In another, more remote and timeless place
It may be well founded. This renunciation may stand
Sculptured and spare, as cold as a dreaming face
And always have meaning in that wind-filled land.

(ii)
The face of this land is pitted with antique marble,
The wind tells stories among colonnades;
Her voices whisper through deserted rooms, able
To wander at will, she can rule where the shades
Are perpetual, among the slender statues and the ruins
Of an early tormented time. Her tales enhance
The pale untortured beauty they assume
Under the dead light, in their perfect trance.

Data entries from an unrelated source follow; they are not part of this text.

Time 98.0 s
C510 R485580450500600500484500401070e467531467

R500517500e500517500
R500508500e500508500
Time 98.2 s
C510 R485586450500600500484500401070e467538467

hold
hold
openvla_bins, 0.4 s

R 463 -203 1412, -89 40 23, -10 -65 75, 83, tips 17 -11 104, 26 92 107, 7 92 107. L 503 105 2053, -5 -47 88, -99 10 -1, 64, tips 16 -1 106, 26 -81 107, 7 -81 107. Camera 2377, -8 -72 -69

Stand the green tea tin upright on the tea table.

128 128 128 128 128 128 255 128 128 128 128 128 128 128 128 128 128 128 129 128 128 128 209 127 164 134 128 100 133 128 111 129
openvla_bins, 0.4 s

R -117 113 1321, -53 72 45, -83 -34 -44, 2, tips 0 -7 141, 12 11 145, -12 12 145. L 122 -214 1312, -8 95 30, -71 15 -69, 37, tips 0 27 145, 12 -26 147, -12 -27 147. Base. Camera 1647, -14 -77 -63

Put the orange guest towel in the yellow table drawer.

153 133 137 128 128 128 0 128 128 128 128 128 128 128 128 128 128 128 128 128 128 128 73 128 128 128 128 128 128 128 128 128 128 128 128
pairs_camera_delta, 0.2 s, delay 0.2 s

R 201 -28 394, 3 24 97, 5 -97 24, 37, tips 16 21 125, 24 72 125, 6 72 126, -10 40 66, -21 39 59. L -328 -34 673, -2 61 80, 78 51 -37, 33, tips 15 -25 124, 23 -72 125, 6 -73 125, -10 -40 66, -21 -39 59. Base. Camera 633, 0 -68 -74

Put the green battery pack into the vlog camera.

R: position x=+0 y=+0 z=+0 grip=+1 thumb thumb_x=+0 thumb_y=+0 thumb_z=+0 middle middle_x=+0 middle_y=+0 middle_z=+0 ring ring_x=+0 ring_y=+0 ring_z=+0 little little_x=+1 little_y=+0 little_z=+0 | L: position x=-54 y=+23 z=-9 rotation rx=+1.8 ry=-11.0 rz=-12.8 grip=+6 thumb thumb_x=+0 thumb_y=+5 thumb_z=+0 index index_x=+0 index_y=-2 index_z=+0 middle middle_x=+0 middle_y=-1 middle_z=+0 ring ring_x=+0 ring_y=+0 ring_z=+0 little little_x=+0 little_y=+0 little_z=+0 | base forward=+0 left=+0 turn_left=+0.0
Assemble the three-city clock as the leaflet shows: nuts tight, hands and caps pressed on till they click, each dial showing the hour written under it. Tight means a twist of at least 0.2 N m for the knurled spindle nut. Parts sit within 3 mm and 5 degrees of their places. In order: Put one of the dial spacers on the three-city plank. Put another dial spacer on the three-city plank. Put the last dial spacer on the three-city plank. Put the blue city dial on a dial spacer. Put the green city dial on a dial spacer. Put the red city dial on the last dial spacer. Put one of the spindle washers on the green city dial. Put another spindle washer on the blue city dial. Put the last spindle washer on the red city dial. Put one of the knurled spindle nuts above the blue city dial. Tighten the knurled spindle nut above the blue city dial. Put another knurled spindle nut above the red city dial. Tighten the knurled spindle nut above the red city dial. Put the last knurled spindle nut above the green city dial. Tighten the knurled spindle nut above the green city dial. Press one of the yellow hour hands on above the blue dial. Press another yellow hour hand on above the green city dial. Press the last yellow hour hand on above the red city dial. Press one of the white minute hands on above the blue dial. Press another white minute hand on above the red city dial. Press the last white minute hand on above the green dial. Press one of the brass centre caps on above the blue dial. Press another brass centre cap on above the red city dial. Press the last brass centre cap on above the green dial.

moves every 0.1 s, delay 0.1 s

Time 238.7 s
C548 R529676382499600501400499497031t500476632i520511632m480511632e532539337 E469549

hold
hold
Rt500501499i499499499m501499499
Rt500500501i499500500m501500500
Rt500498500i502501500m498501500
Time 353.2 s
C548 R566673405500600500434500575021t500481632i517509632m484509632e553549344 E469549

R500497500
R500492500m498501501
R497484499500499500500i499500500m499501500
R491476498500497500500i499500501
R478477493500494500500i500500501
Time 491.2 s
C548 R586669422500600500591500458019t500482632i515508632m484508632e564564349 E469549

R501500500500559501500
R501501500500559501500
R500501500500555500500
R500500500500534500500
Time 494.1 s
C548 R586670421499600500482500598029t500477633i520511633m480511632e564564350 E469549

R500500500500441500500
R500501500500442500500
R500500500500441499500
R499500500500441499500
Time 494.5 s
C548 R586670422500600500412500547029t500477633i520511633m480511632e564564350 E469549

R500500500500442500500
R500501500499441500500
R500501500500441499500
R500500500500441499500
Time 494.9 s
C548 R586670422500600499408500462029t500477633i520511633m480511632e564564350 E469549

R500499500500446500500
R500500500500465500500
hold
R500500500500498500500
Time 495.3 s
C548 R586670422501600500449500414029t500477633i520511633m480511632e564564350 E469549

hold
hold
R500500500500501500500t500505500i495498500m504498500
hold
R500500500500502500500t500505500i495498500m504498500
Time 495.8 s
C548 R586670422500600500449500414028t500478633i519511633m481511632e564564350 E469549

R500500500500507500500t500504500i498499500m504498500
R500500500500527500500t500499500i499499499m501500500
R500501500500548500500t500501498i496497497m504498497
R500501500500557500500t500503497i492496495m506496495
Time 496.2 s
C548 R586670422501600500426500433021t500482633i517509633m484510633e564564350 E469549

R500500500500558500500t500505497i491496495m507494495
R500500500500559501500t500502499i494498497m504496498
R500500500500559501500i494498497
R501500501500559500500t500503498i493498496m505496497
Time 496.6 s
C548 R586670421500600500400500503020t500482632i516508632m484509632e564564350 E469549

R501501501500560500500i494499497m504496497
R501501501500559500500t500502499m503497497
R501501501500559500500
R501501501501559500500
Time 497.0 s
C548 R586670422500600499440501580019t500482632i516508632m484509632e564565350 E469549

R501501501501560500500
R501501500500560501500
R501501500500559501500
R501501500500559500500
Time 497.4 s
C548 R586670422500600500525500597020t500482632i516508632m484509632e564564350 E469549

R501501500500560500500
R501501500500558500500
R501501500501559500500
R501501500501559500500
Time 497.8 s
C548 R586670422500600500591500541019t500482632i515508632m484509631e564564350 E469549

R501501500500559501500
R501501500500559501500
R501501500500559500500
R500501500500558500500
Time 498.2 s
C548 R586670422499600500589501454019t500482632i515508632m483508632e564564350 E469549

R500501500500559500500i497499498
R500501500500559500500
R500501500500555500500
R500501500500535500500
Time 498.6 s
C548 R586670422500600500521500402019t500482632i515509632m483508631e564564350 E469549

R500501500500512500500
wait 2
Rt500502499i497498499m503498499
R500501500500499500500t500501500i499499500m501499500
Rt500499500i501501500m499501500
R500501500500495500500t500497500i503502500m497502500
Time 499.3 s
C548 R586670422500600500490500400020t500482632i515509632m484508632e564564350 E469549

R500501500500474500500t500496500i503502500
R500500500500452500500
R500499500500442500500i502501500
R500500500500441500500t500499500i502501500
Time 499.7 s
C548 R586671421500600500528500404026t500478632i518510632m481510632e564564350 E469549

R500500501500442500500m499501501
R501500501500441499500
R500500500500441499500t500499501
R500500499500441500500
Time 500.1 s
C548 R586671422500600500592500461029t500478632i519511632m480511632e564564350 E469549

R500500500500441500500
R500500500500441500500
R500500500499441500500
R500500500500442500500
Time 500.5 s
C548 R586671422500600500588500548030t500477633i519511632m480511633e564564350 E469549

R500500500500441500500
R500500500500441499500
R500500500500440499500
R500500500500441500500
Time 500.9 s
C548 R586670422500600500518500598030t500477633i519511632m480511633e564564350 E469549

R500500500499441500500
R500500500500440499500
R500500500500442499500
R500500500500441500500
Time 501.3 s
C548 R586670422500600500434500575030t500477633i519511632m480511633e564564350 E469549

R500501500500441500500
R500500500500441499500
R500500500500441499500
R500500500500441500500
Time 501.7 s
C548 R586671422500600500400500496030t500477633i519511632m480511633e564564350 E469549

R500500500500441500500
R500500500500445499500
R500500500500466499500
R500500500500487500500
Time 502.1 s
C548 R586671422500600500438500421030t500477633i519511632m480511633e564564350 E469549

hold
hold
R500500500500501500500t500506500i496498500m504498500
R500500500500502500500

And one looks on with eyes as pale as glass,
Whose hands held, one time, joy and grief and pain;
But now among the marble trees he moves,
Sings with the homeless wind, as wordless as
A gathered spirit. And at last attains,
Here in this paradise, his world, and all its sorrow proves.

(iii)
Spring thunder over the sleeping country
Carried from the high blue mountains a tremor of doom,
So that you asked the wind—are the heavens angry?
page 13 But the wind was ignorant, the wind played her own tune.
And again you asked—can the mountains mean murder?
But the falling leaves were indifferent, the pillars, the trees,
Would not answer. Then you wondered, can there be further
Destruction in a dead place, can the numbed hand freeze?

But the spring thunder was merciless, and an eddy of air,
Cold from serene mountains, swept all leaves
From the rooms, from the corridors, from the immaculate gardens.
Then the wind's breath, rising, sang with a severe
Hatred, like a spirit grieved by lost and remembered lives,
And you were running, running, gripped by a familiar pain.